De sang-froid de Truman Capote

DE SANG FROIDRésumé

Il était midi au cœur du désert de Mojave. Assis sur une valise de paille, Perry jouait de l’harmonica. Dick était debout au bord d’une grande route noire, la Route 66, les yeux fixés sur le vide immaculé comme si l’intensité de son regard pouvait forcer des automobilistes à se montrer. Il en passait très peu, et nul d’entre eux ne s’arrêtait pour les auto-stoppeurs…

Ils attendaient un voyageur solitaire dans une voiture convenable et avec de l’argent dans son porte-billets : un étranger à voler, étrangler et abandonner dans le désert.

Le roman culte inspiré à Truman Capote par un terrible fait divers.

Ma lecture

COUP DE ❤

Je viens de refermer ce classique de la littérature américaine et moi qui ne suis pas une adepte de romans policiers, je dois avouer que j’ai été tenu par ce roman-enquête de Truman Capote, un page turner que je n’ai pas lâché même si dès les premières lignes on a tous les ingrédients de ce qui va arriver.

Les deux meurtriers, Perry et Dick, sont en route, ils roulent vers leur cible et la cible est vite identifiée :  la famille Clutter composée des parents et de deux de leurs enfants : Nancy et Kenyon. L’auteur alterne les présentations, installant peu à peu les futurs meurtriers, leurs victimes, leurs voisins. Puis les crimes sont perpétrés mais nous n’en connaissons pas le motif. On retrouve Perry et Dick dans leur fuite pendant près de huit semaines, de vol de voitures en petites escroqueries, leur arrestation, leurs aveux et motifs puis leur emprisonnement et condamnation.

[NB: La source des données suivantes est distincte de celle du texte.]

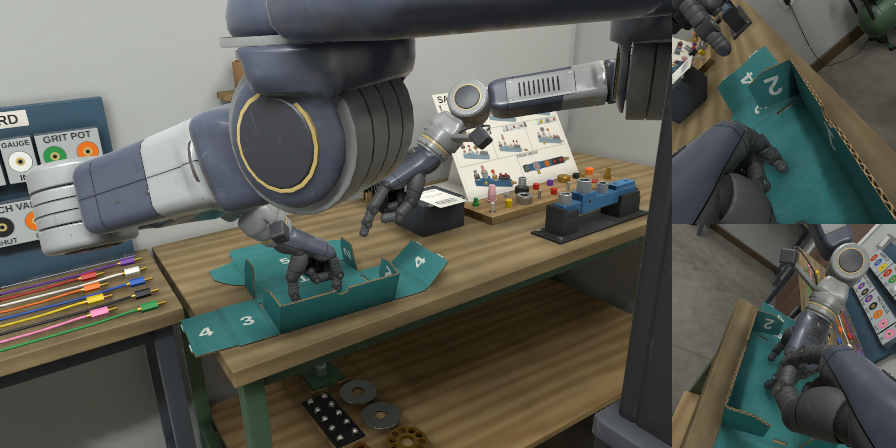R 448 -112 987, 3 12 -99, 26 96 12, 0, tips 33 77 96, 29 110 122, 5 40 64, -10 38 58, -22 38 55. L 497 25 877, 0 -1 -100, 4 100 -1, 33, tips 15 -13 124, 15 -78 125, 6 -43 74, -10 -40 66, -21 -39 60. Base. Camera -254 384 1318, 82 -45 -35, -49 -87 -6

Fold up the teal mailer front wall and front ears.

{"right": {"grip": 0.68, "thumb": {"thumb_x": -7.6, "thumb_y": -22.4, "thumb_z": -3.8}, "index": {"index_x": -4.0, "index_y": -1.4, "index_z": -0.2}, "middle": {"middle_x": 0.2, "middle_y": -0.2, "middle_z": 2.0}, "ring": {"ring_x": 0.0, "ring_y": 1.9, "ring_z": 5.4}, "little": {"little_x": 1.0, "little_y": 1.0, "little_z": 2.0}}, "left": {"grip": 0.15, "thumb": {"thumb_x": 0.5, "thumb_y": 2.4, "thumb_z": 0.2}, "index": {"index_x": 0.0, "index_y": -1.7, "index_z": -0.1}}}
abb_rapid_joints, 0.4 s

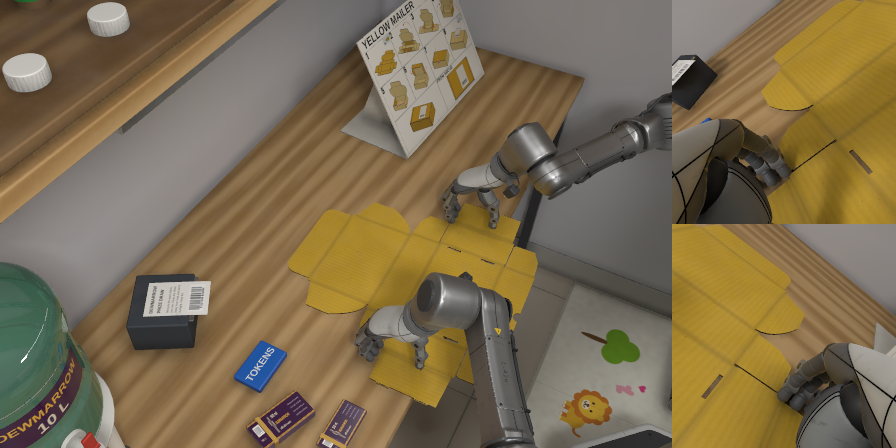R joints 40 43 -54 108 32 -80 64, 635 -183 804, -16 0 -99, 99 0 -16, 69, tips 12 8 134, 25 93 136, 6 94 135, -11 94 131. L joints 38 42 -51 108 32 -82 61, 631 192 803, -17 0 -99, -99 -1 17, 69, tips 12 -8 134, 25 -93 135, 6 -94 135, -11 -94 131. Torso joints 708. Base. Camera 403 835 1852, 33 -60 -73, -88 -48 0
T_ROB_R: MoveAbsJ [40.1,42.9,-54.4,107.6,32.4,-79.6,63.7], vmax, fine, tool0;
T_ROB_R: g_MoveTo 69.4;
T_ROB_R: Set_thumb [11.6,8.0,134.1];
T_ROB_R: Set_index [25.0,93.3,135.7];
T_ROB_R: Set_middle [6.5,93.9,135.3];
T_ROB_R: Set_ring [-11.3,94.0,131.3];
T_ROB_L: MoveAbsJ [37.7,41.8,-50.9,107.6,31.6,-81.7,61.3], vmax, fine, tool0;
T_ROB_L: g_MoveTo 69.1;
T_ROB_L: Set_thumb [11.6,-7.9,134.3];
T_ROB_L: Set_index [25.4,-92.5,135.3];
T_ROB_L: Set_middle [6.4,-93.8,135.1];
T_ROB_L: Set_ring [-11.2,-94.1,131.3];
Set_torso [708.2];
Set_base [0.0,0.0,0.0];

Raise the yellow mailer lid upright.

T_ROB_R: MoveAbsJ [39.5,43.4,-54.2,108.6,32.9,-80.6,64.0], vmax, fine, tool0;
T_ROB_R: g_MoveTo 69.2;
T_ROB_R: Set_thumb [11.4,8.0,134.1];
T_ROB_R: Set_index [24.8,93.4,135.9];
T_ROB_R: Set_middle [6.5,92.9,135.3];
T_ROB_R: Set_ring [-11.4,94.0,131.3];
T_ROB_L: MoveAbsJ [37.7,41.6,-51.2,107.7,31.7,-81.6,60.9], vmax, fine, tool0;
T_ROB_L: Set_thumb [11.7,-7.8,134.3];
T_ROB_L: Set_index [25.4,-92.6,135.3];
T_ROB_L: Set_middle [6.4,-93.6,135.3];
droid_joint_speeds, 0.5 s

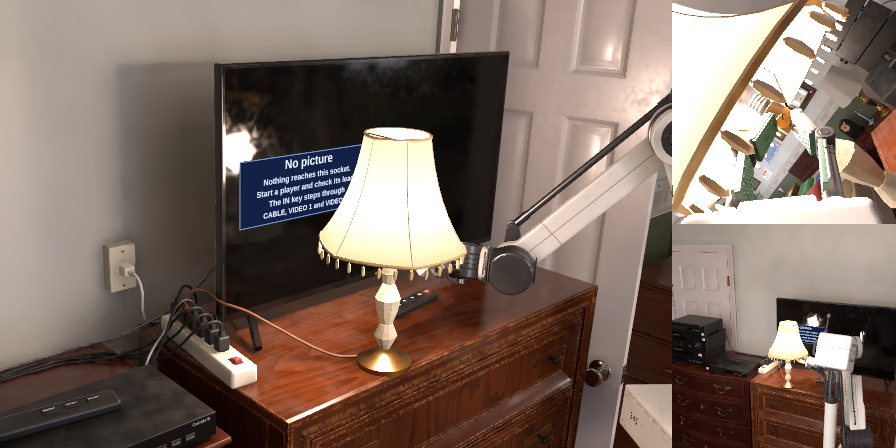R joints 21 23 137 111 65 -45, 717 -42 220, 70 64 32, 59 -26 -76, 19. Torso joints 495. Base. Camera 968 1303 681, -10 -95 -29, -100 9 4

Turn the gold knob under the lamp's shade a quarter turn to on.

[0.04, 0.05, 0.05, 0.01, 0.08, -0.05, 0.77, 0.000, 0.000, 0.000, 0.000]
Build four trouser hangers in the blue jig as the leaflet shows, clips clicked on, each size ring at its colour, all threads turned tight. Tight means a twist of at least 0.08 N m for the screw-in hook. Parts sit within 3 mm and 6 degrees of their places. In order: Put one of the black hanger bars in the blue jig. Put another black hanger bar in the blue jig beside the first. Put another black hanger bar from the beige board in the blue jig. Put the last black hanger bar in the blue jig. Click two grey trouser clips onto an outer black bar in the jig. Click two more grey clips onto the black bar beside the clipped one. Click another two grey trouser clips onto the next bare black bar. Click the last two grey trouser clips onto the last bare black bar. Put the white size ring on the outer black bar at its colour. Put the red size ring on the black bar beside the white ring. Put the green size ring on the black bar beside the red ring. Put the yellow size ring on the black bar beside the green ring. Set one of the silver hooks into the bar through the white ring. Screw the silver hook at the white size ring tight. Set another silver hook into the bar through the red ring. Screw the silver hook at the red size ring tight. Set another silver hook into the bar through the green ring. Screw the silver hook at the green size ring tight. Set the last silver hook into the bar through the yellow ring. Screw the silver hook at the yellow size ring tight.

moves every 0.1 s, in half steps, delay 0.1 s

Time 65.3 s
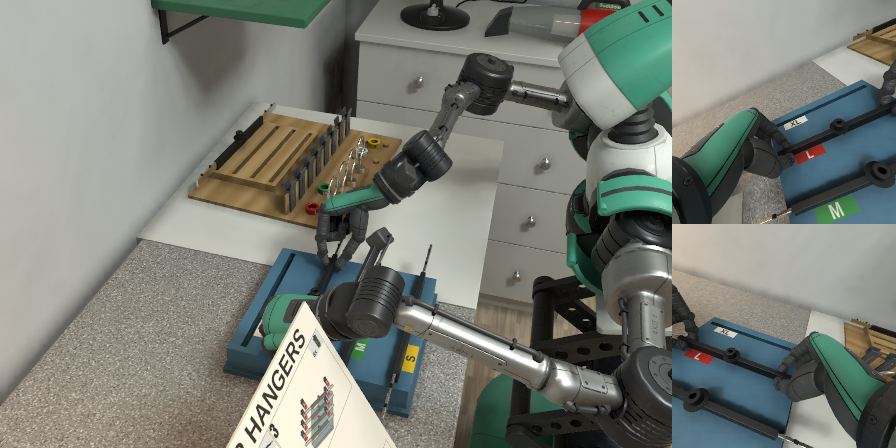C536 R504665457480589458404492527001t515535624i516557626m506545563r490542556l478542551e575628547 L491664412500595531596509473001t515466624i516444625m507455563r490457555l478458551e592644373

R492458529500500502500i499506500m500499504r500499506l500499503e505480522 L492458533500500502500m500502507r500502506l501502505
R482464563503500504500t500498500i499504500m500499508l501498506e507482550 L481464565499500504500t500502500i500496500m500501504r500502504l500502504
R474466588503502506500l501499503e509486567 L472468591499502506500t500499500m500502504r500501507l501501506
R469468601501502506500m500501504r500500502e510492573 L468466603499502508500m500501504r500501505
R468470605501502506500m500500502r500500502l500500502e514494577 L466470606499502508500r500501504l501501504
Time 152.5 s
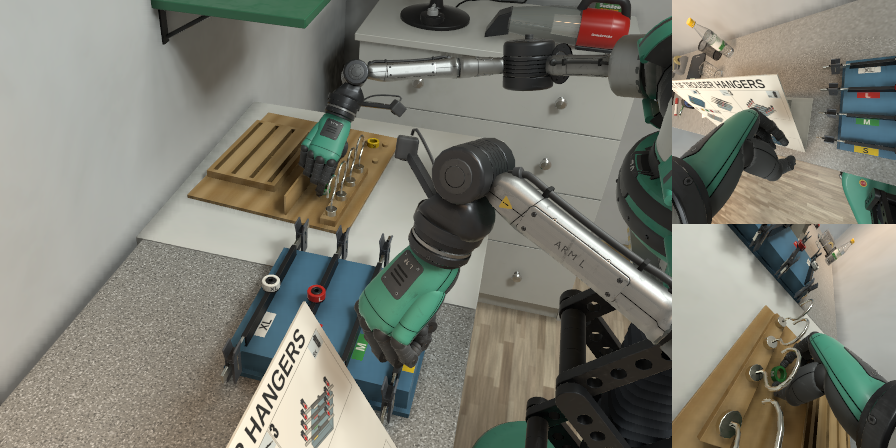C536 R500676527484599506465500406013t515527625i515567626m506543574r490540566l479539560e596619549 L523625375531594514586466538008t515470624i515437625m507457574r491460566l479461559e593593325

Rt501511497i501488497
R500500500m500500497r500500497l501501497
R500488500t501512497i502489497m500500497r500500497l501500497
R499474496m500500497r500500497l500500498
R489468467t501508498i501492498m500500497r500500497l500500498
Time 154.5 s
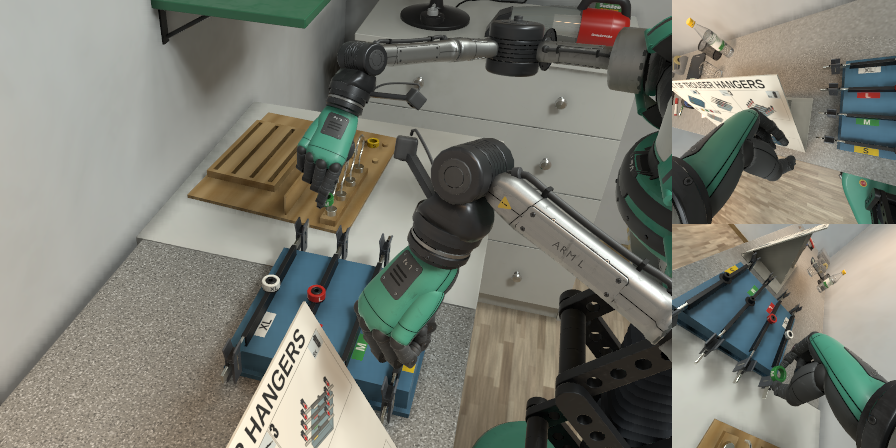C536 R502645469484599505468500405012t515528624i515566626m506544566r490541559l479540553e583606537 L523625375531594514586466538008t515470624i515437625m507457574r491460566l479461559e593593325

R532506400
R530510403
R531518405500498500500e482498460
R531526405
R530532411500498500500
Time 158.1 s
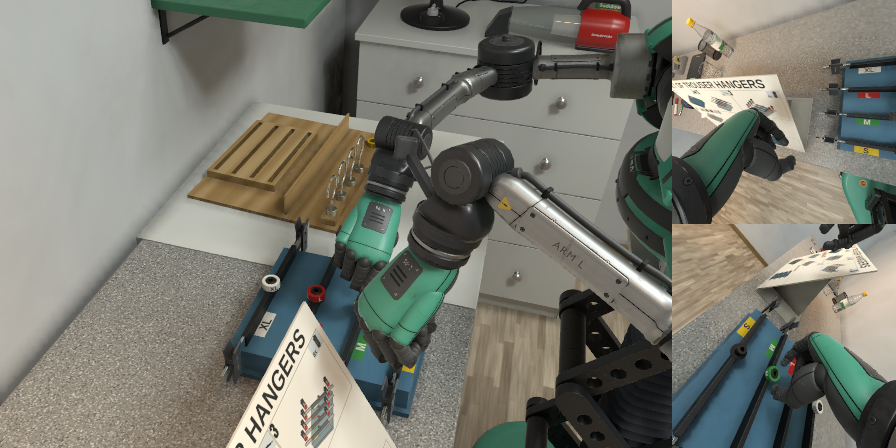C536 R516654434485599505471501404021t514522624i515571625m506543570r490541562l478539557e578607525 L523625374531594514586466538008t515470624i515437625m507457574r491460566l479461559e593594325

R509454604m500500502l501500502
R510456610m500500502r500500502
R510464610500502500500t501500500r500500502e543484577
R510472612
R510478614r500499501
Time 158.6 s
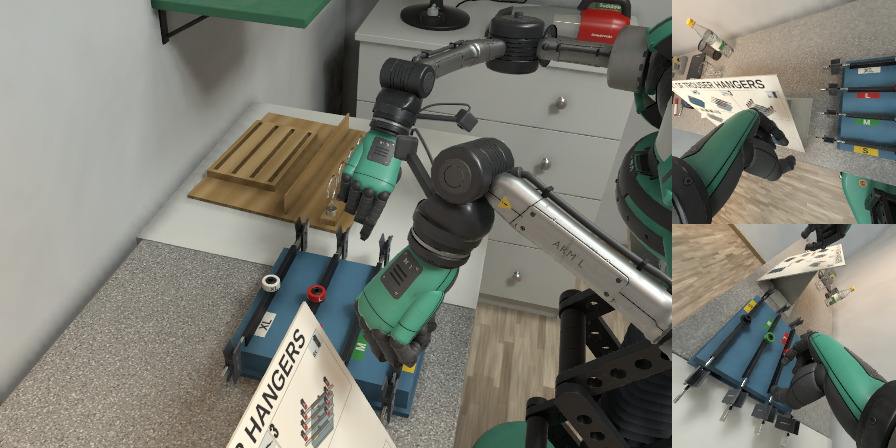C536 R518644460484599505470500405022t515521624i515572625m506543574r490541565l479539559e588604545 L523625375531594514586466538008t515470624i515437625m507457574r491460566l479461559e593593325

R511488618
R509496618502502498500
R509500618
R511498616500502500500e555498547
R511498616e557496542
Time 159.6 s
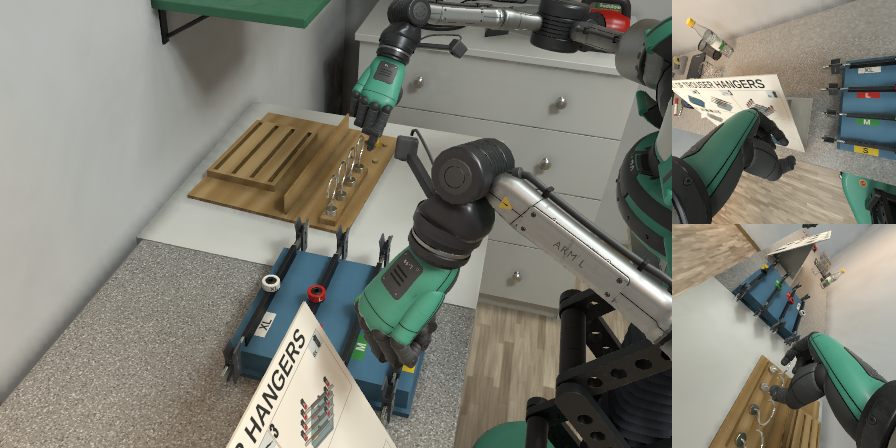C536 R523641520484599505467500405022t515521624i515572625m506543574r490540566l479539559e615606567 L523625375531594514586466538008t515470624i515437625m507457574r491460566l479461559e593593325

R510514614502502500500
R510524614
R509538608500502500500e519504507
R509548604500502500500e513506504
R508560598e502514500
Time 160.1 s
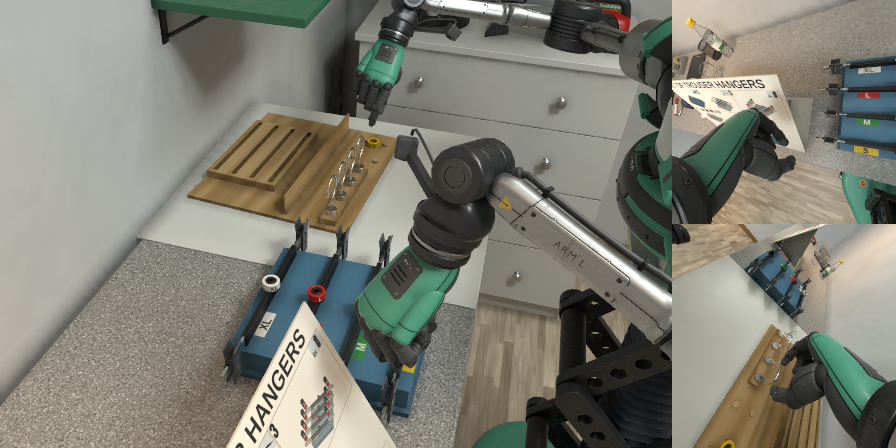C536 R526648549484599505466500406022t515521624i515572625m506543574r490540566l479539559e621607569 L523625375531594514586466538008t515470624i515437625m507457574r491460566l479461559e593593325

Les événements ont marqué par leur sauvagerie les médias et  le peuple américain par leur sauvagerie, comme ils ont interpellé Truman Capote qui s’est lancé dans une enquête afin de disséquer, avec minutie, chaque personnage intervenant à un moment ou à un autre dans les événements : enquêteurs, juges, relations, familles des meurtriers afin que nous ayons toutes les cartes en mains, tous les éléments comme lui les a découverts au cours de son enquête, allant jusqu’à évoquer les hommes attendant comme eux dans le couloir de la mort.

Vous allez me dire pas de suspens….. Mais si justement et c’est en cela que le roman est passionnant et parfaitement maîtrisé : Truman Capote nous tient en haleine tout au long du récit, distillant tous les détails de son enquête sur ces meurtres véridiques perpétrés une nuit de Thanksgiving 1959 dans le Kansas, meurtres particulièrement sauvages et dont on se pose la question du pourquoi mais aussi du comment on en arrive à tuer sans réel motif. Nous devenons nous-mêmes enquêteurs : comprendre, analyser, écouter ces deux hommes avec leur logique, leur absence de sentiments, vivant au jour le jour, sans regret ni avenir.

Ce qui est le plus remarquable dans ce récit c’est la façon dont l’auteur expose les faits, sans aucune prise de position, les faits rien que les faits et il faut avouer que ceux-ci parlent d’eux-mêmes, le lecteur se laisse guider par les différents informations, découvrant peu à peu toute l’horreur d’un crime sans conscience réelle des assassins. On est atterré par l’absence de tout sentiment de culpabilité,  à la limite de l’inconscience qui d’ailleurs déroutera enquêteurs et psychologues.

Aucun temps mort, c’est un véritable page-turner, les 500 pages sont dévorées, Truman Capote fait d’un fait véridique un roman sociétal sur l’Amérique de l’époque (mais pas différente de l’actuelle) pour lequel il poussera la conscience à rencontrer les protagonistes pour tenter de comprendre leurs mobiles, leurs psychologies, leurs ressentis jusqu’à leurs derniers instants (ils attendirent pendant 5 ans leurs exécutions).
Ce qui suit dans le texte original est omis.